Different compositions of DMU–water mixtures were prepared and analyzed by TR-SHG. Figure 9a illustrates a TR-SHG analysis performed on a mixed sample of composition 70% in molar fraction of water. The curve shows that in the region colored in green, the signal remains stable between −50 °C and −37.5 °C. In this region, a mixture of ice and DMU (ssII) crystals exists, in which DMU (ssII) crystals are responsible for the high SHG signal since ice crystallizes in the centrosymmetric space group P6₃/mmc. The SHG signal sharply decreases at −37.5 °C which corresponds to the metastable eutectic temperature. To be noticed, the latter temperature is fairly close to that determined from DSC experiments (−36 °C, see Section 2.3.1). In the region colored in yellow, DMU crystals disappear progressively; therefore, the SHG signal decreases progressively and totally vanishes at −17.5 °C, which corresponds to the liquidus temperature. Therefore, the composition of 70% molar in water is a hypoeutectic composition since both the metastable eutectic temperature and the liquidus temperature can be determined (transition from the two-phase domain DMU Form II + Ice to the two-phase domain DMU Form II + Liquid at the eutectic temperature).

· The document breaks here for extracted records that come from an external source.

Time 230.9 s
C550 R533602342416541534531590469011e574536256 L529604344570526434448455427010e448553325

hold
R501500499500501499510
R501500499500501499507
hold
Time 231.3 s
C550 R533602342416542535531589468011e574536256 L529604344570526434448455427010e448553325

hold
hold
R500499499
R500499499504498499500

The TR-SHG results for the composition of 70.5% in molar fraction of water (Figure 9b) show a plateau from −50 °C to −37.5 °C (region colored in green). In this domain of temperature, a mixture of DMU ssII and ice exists, as for the previous experiment. Once the metastable eutectic temperature (−37.5 °C) is reached, the TR-SHG signal decreases sharply, thus indicating that no liquidus temperature is observed above −37.5 °C (region colored in yellow). It means that the composition of 70.5% in molar fraction of water corresponds to a metastable hypereutectic composition (transition from the two-phase domain: DMU Form II + Ice to the two-phase domain: Ice + Liquid at the eutectic temperature).

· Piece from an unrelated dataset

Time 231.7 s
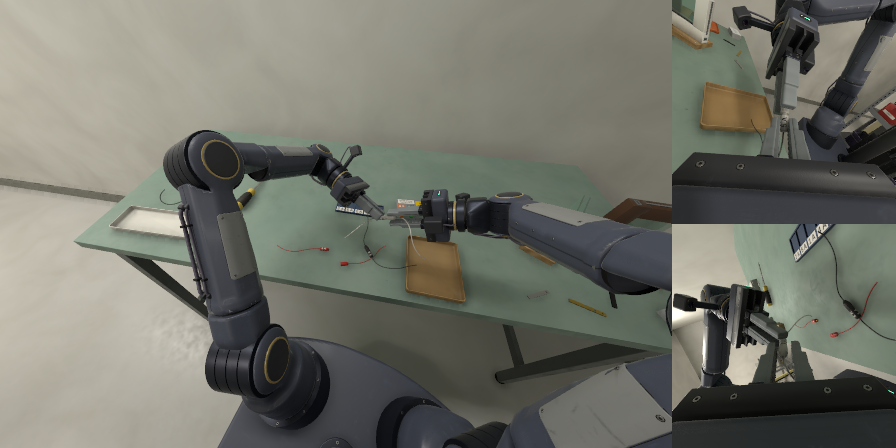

Thus, the metastable eutectic composition (noted E’ in Figure 10) is located between the molar compositions 70% and 70.5% in water. The little broad peak observed at approximately −30 °C after the sharp intensity decrease in Figure 9a might be due to a change in the number and size of ssII crystals upon crossing the eutectic invariant [31,32].

The SHG data are represented as red dots on the phase diagram presented in Figure 10 and also reported in Table S3 of Supporting Information.

2.3.4. Plotting the DMU–Water Binary Phase Diagram

Combining results from DSC, In-situX^® diffraction, TR-XRPD, TR-SHG and refractometry analyses, the binary phase diagram between DMU and water is built and represented in molar fraction of water in Figure 10.

In the inset, the two domains of solid solution are magnified in water composition for clarity. It can be deduced that the system exhibits a metatectic equilibrium with low concentration of water (hundreds of ppm—mass fraction) which sharply decreases the polymorphic transition of DMU from 58 °C to 25 °C.

A peritectic invariant is revealed at 8 °C above which Form II crystallizes as a solid solution containing a minor proportion of water. The peritectic point P has been determined at approximately 50% in molar fraction of water from DSC measurements (Tammann graph, see Figure S9). This value is consistent with the stabilization of a DMU monohydrate at low-temperature (below 8 °C) whose stoichiometry has been confirmed by the resolution of its crystal structure (see Section 2.2).

The stable eutectic composition E was found at 80% molar in water by extrapolation of the liquidus line of ice.

The eutectic composition E’ referring to the metastable equilibrium between ice and ssII (represented in blue dashed lines) was localized between 70% and 70.5% in molar fraction of water as deduced from TR-SHG results.

It should be noted that a metastable equilibrium should also exist between ssI and ice with an eutectic invariant likely below −37 °C but this one has never been observed in this work.

Characteristic information (temperatures, phases involved, …) on the various invariants detected by DSC are summarized in

Table 3. Characteristics of the different invariants observed by DSC.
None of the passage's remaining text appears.